Bem Vindo às Cousas

Puri, se tchigou às COUSAS, beio pur'um magosto ou um bilhó, pur'um azedo ou um butelo, ou pur um cibinho d'izco d'adobo. Se calha, tamém ai irbanços, tchítcharos, repolgas, um carólo e ua pinga. As COUSAS num le dão c'o colheroto nim c'ua cajata nim cu'as estanazes. Num alomba ua lostra nim um biqueiro nas gâmbias. Sêmos um tantinho 'stoubados, às bezes 'spritados, tchotchos e lapouços. S'aqui bem num fica sim us arraiolos ou u meringalho. Nim apanha almorródias nim galiqueira. « - Andadi, Amigo! Trai ua nabalha, assenta-te nu motcho e incerta ó pão. Falemus e bubemus um copo até canearmos e nus pintcharmus pró lado! Nas COUSAS num se fica cum larota, nim sede nim couractcho d'ideias» SEJA BEM-VINDO AO MUNDO DAS COUSAS. COUSAS MACEDENSES E TRANSMONTANAS, RECORDAÇÕES, UM PEDAÇO DE UM REINO MARAVILHOSO E UMA AMÁLGAMA DE IDEIAS. CONTAMOS COM AS SUAS : cousasdemacedo@gmail.com



domingo, 2 de setembro de 2012

Arrepios e encantos de um Grupo Coral Macedense


Talvez se trate apenas de uma exaltação derivada desta permeabilidade aos encantos do que proveniente é do Reino Pétreo... Afinal, detentor não sou de musicais dotes que permissão dêem a doutas avaliações. Mas de receptores auditivos posse tenho, e tal me basta para "botar uas palabrinhas" acerca de um tal de Grupo Coral Macedense.
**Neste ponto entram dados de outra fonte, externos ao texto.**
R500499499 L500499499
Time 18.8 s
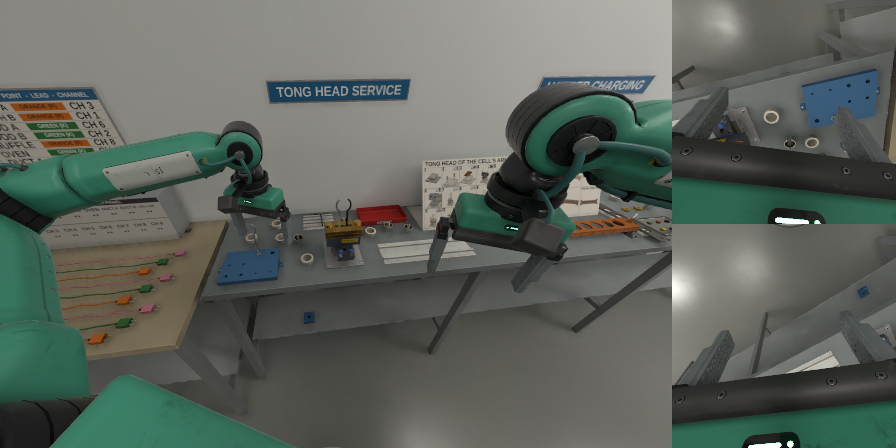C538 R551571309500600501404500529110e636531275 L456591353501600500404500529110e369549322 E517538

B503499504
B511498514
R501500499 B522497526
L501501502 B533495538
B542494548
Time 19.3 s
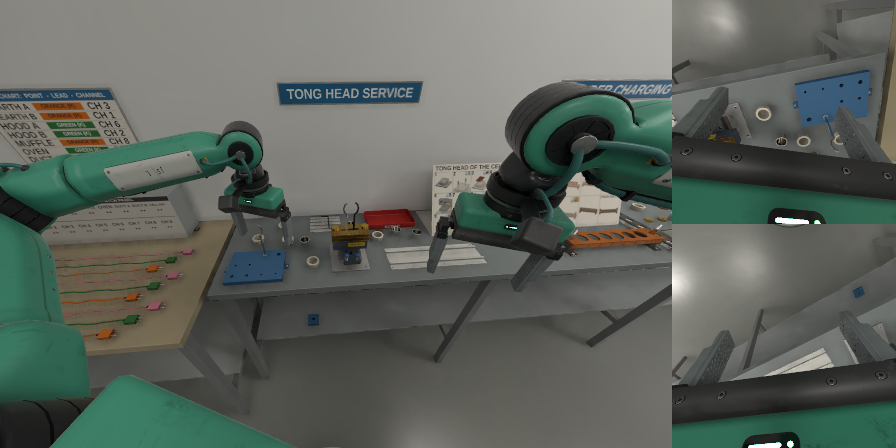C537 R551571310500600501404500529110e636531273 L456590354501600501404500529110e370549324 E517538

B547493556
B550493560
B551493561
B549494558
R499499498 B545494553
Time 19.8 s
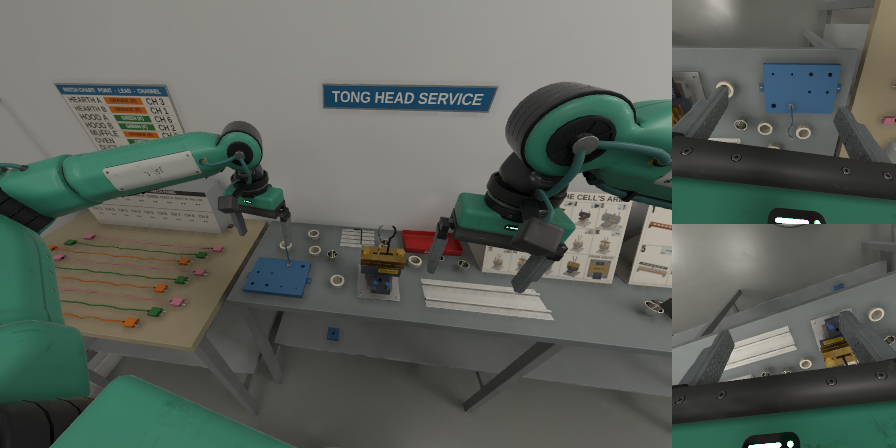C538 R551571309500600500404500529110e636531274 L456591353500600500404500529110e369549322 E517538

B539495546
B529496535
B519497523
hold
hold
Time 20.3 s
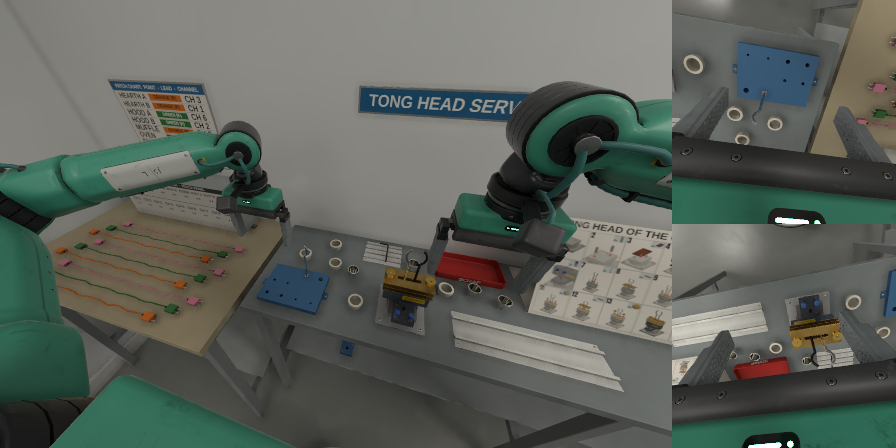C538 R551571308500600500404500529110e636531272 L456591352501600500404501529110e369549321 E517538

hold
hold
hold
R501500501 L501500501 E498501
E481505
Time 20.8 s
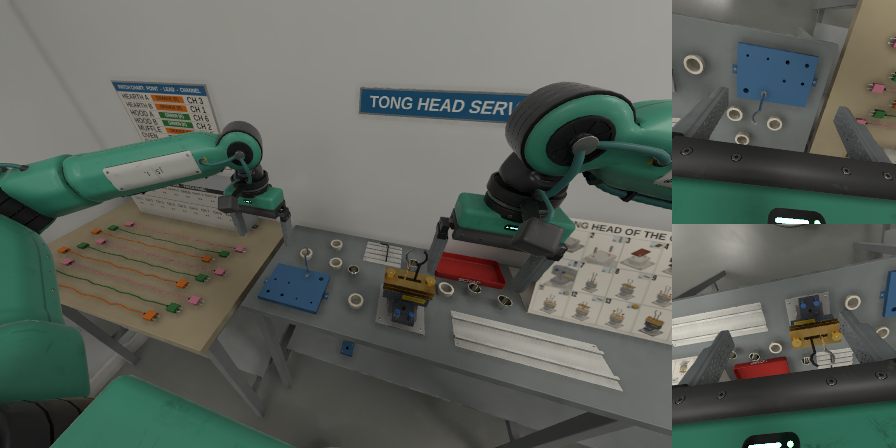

Lá por épocas natalícias, ser padrinho também tem destas cousas, fui presenteado com uma compilação musical do dito coro. À medida que o disco ia centrifugando, tomava a agradabilidade conta dos segundos, recostava o banco, deleitava-me com a simbiose de tons debitada por cada uma das colunas. De mansinho, absorvia o conjunto de afinadas vozes, em simultâneo percorrendo a lista de nomes e conhecidas caras, facto que, confesso, me acariciava, com emoção, os genes da pertença. Naquele baú especial onde se amontoam impalpáveis artefactos, como as recordações ou a saudade, aquele mesmo que alberga tudo o que um dia morrerá connosco, elevou-se uma pontinha de orgulho, "proa a tchamam", sobressaindo o desejo, ténue talvez, de um dia aspirar aquela orquestra de vozes ao vivo. Esse dia chegou, sem antecipada previsão, dizem que o melhor encanto dos sentidos é a surpresa. E que surpresa! Apresta-se a gente para o culto, religiosidade dos dias, por vezes, lá para os lados de Corujas, homenagem a ímpar figura da terra, perfilam-se simpáticas faces na lateral de mor altar, encantadoras, elas, pose cavalheiresca, eles. De repente, uma catadupa de estranhas sensações enquanto, ao fundo, a harmonia de vozes entoava louvores. De súbito, pareço ter remetido causas terrenas para um poço sem fundo e, revoluções outras, desencadeou-se um estranho bailado de eriçados pelos braçais, epiderme de superiores membros em ebulição, o êxtase de eléctricos choques dorsais, cerebral controlo sucumbindo a celestial momento. Tudo não passou de uma efémera, quase indisfarçável, comoção dos dias. São aqueles segundos que passam deixando o rasto dos momentos... Que não me leve a mal a Mariza, obrigado, "oh gente da minha terra"!...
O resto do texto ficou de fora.